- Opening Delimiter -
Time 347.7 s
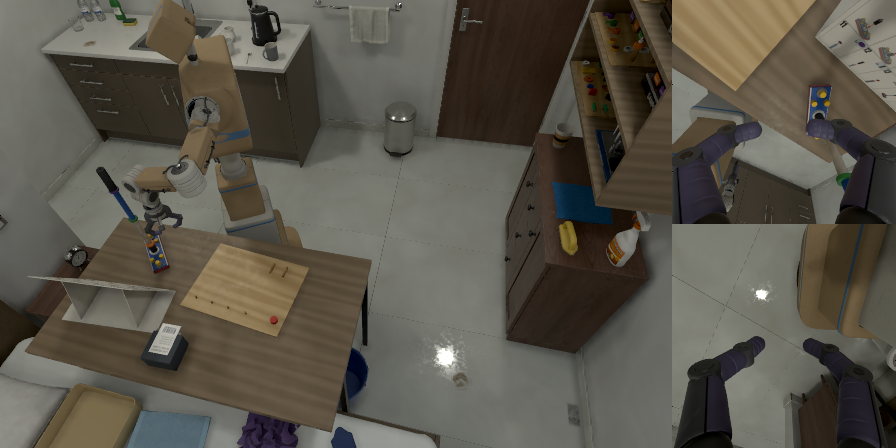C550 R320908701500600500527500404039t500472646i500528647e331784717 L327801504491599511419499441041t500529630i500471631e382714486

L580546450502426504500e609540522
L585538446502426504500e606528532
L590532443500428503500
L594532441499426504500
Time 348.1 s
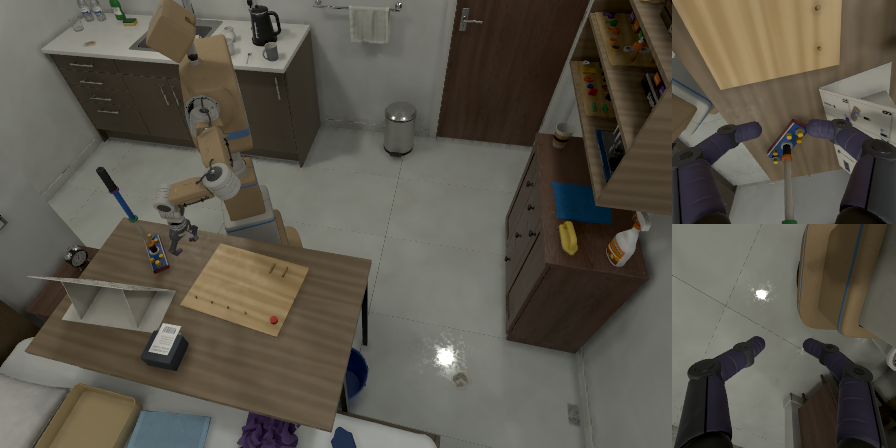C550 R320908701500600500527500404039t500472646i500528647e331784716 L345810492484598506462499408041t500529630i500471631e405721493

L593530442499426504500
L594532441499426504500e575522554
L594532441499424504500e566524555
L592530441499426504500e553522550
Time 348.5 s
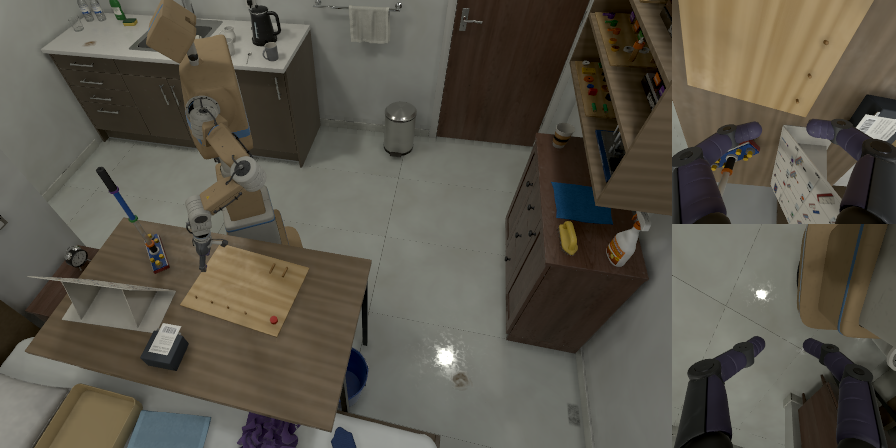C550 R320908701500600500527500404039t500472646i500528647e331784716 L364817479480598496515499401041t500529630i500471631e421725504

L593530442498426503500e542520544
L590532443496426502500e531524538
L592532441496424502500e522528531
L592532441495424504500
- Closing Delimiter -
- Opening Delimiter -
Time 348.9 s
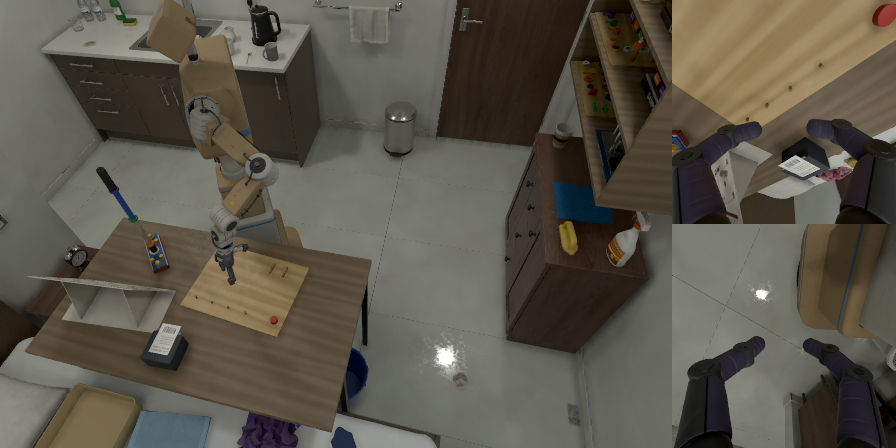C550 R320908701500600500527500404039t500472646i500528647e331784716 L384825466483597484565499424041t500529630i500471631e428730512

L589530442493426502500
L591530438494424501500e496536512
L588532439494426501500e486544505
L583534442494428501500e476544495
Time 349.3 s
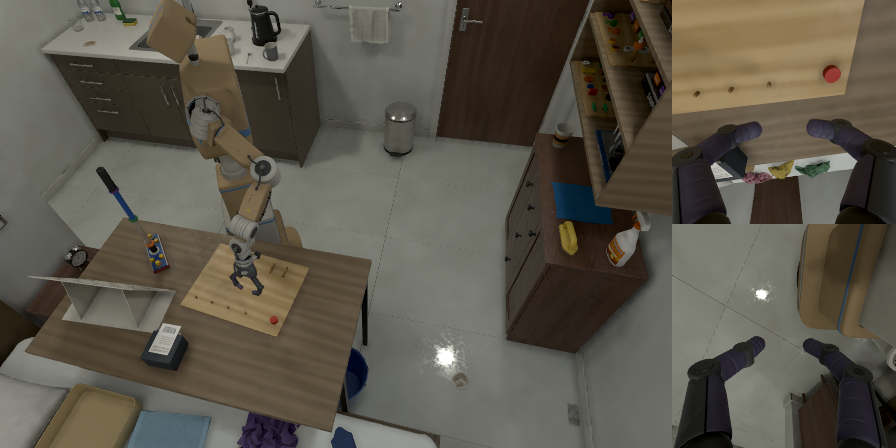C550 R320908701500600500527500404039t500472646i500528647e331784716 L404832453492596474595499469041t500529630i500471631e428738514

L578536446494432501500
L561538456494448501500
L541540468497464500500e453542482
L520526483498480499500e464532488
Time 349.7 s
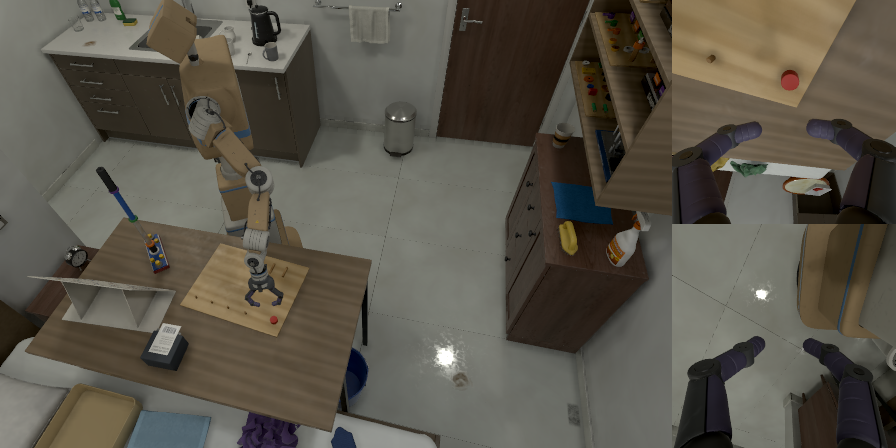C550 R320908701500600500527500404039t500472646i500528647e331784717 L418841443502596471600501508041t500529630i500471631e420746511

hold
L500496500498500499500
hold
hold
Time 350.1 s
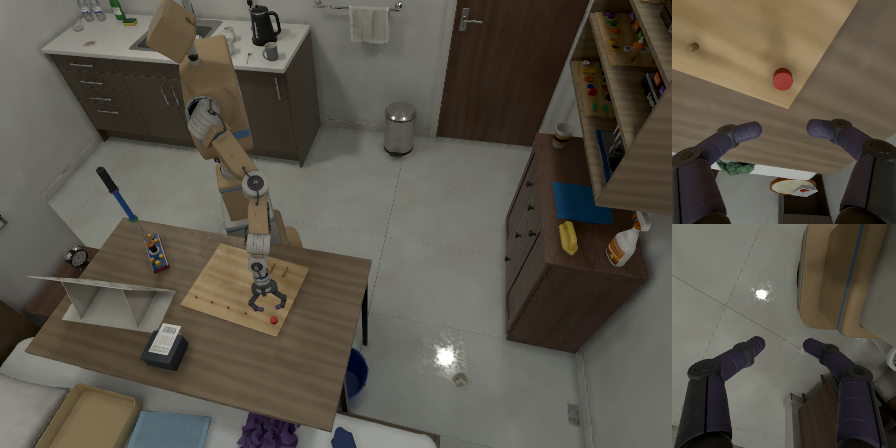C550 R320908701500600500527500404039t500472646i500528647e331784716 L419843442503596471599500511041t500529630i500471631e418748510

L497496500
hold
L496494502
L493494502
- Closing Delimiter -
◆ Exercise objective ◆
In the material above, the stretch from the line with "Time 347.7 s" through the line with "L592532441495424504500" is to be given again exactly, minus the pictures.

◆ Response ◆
Time 347.7 s
C550 R320908701500600500527500404039t500472646i500528647e331784717 L327801504491599511419499441041t500529630i500471631e382714486

L580546450502426504500e609540522
L585538446502426504500e606528532
L590532443500428503500
L594532441499426504500
Time 348.1 s
C550 R320908701500600500527500404039t500472646i500528647e331784716 L345810492484598506462499408041t500529630i500471631e405721493

L593530442499426504500
L594532441499426504500e575522554
L594532441499424504500e566524555
L592530441499426504500e553522550
Time 348.5 s
C550 R320908701500600500527500404039t500472646i500528647e331784716 L364817479480598496515499401041t500529630i500471631e421725504

L593530442498426503500e542520544
L590532443496426502500e531524538
L592532441496424502500e522528531
L592532441495424504500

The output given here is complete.